Juliette hat im Busen
Kein Gemüt, sie ist Französin,
Lebt nach außen; doch ihr Äußres
Ist entzückend, ist bezaubernd.

Ihre Blicke sind ein süßes
Strahlennetz, in dessen Maschen
Unser Herz, gleich einem Fischlein,
Sich verfängt und zärtlich zappelt.

Joseph Victor Scheffels Versroman, Der Trompeter von Säkkingen, besteht ebenfalls aus trochäischen Vierhebern. Wie Heine verbindet Scheffel den Trochäus mit einer romantisch-humoristischen Erzählweise. In der Einleitung gibt Scheffel dem Leser Rechenschaft über die verwendete Metrik:[7]
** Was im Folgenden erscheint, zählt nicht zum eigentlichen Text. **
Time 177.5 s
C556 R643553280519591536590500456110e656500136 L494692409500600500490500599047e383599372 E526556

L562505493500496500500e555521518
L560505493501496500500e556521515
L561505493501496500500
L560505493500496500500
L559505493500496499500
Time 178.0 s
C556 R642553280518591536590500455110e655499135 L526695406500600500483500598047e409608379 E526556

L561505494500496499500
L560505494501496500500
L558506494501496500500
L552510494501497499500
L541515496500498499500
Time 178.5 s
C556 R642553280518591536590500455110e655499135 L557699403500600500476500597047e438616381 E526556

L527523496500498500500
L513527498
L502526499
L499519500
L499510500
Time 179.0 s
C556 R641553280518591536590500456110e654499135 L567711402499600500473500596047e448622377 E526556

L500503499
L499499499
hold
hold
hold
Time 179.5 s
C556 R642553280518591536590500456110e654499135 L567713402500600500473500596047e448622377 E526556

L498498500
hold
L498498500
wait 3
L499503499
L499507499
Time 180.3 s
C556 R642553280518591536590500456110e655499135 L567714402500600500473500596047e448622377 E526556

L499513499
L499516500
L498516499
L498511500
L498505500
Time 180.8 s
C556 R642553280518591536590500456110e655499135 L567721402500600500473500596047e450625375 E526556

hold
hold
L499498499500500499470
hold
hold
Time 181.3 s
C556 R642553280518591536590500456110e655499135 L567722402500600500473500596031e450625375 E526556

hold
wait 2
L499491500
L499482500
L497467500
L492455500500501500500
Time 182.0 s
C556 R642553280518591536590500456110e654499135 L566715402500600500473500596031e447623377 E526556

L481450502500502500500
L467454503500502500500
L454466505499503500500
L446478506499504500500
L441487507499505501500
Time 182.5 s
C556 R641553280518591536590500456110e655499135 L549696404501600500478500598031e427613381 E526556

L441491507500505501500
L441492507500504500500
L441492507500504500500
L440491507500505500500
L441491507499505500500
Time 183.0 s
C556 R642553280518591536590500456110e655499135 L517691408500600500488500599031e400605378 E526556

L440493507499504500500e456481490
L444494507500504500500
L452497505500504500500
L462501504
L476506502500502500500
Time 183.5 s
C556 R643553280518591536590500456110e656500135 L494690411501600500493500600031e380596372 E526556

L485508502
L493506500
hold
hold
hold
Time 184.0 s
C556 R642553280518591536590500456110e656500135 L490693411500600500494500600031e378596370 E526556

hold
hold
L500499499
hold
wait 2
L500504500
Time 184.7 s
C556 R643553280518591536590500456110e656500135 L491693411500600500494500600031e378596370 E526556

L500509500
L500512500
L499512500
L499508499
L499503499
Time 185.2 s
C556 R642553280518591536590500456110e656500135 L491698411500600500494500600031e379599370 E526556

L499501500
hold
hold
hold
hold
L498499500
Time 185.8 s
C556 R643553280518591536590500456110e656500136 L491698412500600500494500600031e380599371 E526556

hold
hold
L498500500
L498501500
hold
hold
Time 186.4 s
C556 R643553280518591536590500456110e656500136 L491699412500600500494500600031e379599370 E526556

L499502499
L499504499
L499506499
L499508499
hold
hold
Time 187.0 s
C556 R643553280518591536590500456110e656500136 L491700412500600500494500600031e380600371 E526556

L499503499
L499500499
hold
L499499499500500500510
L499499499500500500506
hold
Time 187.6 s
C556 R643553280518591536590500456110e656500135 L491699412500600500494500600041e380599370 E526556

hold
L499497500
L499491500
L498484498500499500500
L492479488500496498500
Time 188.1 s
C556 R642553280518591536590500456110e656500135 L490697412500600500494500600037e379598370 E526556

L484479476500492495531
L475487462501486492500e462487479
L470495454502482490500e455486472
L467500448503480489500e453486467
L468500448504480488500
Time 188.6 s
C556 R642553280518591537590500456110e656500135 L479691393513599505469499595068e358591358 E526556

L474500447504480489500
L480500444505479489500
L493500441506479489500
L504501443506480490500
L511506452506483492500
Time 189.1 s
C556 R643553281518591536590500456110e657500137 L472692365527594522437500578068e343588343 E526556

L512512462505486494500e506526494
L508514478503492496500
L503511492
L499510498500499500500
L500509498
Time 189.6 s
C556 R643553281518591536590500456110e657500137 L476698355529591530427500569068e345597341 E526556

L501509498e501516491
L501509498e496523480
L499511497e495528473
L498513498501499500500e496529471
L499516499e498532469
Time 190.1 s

Unbarmherzig dichtend schritt ich
Auf dem Dach, – es widerhallte
Metrisch und der Bann gelang mir;
In vierfüßige Trochäen
Ungefesselt liegen jetzo,
Die den Traum der Nacht mir störten.

Und auch bei einem Klassiker der komischen Dichtung wie in Wilhelm Buschs Max und Moritz tut der hier paargereimte trochäische Vierheber seinen Dienst[8]:

Fließet aus dem Aug’, ihr Tränen!
All mein Hoffen, all mein Sehnen,
Meines Lebens schönster Traum
Hängt an diesem Apfelbaum!!

Beispiele für den Gebrauch spanischer Trochäen in der deutschen Dramendichtung finden sich bei Grillparzer in der Schicksalstragödie Die Ahnfrau (1817) und in Der Traum ein Leben (1834) mit dem spanischen Vorbild La vida es sueño des Calderón de la Barca.

Zu nennen ist schließlich noch das finnische Nationalepos Kalevala, das in einer speziellen Form trochäischer Vierheber verfasst ist.